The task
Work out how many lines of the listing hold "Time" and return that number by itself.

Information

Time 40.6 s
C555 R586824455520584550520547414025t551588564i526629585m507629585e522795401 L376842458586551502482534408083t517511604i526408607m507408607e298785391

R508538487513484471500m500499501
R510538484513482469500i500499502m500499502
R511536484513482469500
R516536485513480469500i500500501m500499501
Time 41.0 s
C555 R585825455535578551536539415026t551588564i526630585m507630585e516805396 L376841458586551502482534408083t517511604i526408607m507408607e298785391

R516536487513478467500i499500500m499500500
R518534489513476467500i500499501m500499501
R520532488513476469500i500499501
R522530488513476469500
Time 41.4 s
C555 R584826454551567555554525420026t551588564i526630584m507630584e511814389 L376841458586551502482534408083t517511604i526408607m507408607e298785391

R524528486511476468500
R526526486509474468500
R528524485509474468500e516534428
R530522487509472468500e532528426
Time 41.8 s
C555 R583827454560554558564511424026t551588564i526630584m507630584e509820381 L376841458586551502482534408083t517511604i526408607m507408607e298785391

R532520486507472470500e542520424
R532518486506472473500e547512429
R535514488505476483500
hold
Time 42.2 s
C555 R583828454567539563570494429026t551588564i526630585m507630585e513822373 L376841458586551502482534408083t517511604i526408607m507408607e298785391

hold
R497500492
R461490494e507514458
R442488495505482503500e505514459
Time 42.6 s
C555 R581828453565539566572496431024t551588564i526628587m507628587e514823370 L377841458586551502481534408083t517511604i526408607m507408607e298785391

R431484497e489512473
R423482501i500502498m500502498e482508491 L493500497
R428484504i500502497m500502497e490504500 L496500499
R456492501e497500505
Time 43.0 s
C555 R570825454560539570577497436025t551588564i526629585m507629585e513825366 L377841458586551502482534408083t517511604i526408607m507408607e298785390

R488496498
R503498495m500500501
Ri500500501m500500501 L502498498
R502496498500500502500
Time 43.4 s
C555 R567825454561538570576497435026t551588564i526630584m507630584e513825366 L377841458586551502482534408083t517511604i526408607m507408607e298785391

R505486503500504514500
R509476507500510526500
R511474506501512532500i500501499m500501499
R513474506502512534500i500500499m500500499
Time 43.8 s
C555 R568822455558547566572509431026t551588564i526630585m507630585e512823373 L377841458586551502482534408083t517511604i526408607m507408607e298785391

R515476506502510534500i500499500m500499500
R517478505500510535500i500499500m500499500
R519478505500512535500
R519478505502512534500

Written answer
9